While U.S. Rep. Alexandria Ocasio-Cortez, a Progressive and native of Parkchester, faces no opposition on her way to November, her Republican challenger will be decided on Aug. 23. Queens native Desi Cuellar and Bronx native Tina Forte — who was involved in the Jan. 6 insurrection at the U.S. Capitol — seek the Republican nomination in what’s expected to be a long shot bid to unseat AOC in November.

The 14th District includes the eastern part of the Bronx and part of north-central Queens.

The Bronx race that’s managed to steal a bulk of the spotlight across the city is the state’s 33rd Senate District race between incumbent Progressive Gustavo Rivera and attorney Miguelina Camilo, a moderate Democrat. The 33rd District runs from Riverdale to the Bronx Zoo.

Rivera has spent more than a decade in Albany, first elected to the Senate in 2010 when he defeated entrenched pol Pedro Espada Jr. in a Democratic primary; Espada Jr. was later convicted on federal corruption charges and sentenced to 5 years in prison. Now a leading progressive voice in the state, Rivera chairs the Senate Health Committee.

Camilo — the former president of the Bronx Women’s Bar Association and former vice chair of the Bronx Democrats — entered the race along with a potentially landscape changing endorsement from the Bronx Dems and the support of a host of high-profile sitting electeds.

As for the 34th District, Assemblymember Nathalia Fernandez seeks a promotion to the New York State Legislature’s upper house, but faces stiff competition from Christian Amato — a former staffer of current seatholder Alessandra Biaggi. John Perez, who has made three unsuccessful bids at elected office since 2018, is also running for the seat.

Could the flood-prone 34th Senate District primary be won on climate?

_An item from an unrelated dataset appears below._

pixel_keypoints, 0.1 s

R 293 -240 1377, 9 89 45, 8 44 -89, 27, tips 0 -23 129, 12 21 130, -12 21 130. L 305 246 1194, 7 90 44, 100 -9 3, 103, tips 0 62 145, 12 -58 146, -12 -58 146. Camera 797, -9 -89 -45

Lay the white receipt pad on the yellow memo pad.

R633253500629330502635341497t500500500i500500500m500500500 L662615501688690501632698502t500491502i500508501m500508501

The remade 34th District is comprised of a chunk of east Bronx constituencies as well as the Pelhams and a portion of the city of New Rochelle in Westchester

For Kingsbridge and University Heights voters, many who were redistricted out of the 33rd earlier this year, they will have a say in the majority-Manhattan seat where incumbent Sen. Robert Jackson is locked in a primary against Angel Vasquez, Ruben Dario Vargas and Francesca Castellanos, the latter two who are perennial candidates.

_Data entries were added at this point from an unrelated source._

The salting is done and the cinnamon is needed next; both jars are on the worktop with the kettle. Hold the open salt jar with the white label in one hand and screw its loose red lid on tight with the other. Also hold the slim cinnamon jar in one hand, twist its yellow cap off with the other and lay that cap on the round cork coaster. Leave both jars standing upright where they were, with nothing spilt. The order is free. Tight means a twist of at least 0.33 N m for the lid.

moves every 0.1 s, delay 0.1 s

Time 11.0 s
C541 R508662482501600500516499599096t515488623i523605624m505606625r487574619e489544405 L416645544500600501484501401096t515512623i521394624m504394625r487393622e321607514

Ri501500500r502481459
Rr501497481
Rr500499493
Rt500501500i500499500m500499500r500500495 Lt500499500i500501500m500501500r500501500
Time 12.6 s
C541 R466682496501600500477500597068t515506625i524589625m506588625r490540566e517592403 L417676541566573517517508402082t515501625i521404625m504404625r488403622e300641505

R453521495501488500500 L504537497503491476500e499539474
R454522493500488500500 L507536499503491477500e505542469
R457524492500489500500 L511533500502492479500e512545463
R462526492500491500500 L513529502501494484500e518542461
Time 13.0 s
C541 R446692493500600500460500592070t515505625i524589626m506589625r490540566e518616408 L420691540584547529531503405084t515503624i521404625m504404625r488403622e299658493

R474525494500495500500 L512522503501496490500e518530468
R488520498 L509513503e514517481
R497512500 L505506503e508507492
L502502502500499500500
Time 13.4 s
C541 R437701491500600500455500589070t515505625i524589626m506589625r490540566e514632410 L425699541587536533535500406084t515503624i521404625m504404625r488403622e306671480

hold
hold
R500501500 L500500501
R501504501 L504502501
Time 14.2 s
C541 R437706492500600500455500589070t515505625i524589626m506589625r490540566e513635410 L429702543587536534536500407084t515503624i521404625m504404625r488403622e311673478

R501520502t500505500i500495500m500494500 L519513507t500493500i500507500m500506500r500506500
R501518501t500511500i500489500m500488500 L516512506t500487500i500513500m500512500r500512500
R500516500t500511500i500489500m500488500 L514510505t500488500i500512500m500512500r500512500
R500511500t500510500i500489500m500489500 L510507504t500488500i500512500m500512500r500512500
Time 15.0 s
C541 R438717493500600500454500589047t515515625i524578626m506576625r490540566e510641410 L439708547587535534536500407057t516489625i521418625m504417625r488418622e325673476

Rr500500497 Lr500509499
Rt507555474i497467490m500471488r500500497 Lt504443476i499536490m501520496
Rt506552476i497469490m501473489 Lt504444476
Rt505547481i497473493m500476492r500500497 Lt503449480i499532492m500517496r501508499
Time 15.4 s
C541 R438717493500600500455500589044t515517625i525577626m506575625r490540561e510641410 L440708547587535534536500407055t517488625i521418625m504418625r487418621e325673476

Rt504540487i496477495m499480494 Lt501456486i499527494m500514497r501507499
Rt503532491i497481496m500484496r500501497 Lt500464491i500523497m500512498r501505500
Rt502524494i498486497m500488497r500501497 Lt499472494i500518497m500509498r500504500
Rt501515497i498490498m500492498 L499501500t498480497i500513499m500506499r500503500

Elected in 2018, Jackson is seeking his third two-year term in office, where he chairs the Senate Civil Service and Pensions Committee. His biggest opponent could be the former teacher and union official Vasquez, who is backed by Congressman Adriano Espaillat, whose support helped George Alvarez unseat a longtime incumbent in Assemblymember José Rivera in June.

Castellanos previously made a bid for City Council and once for state Assembly while Vargas was unsuccessful in multiple runs for the Senate and Assembly.

Inwood and Washington Heights are the major voting blocs in the 31st District.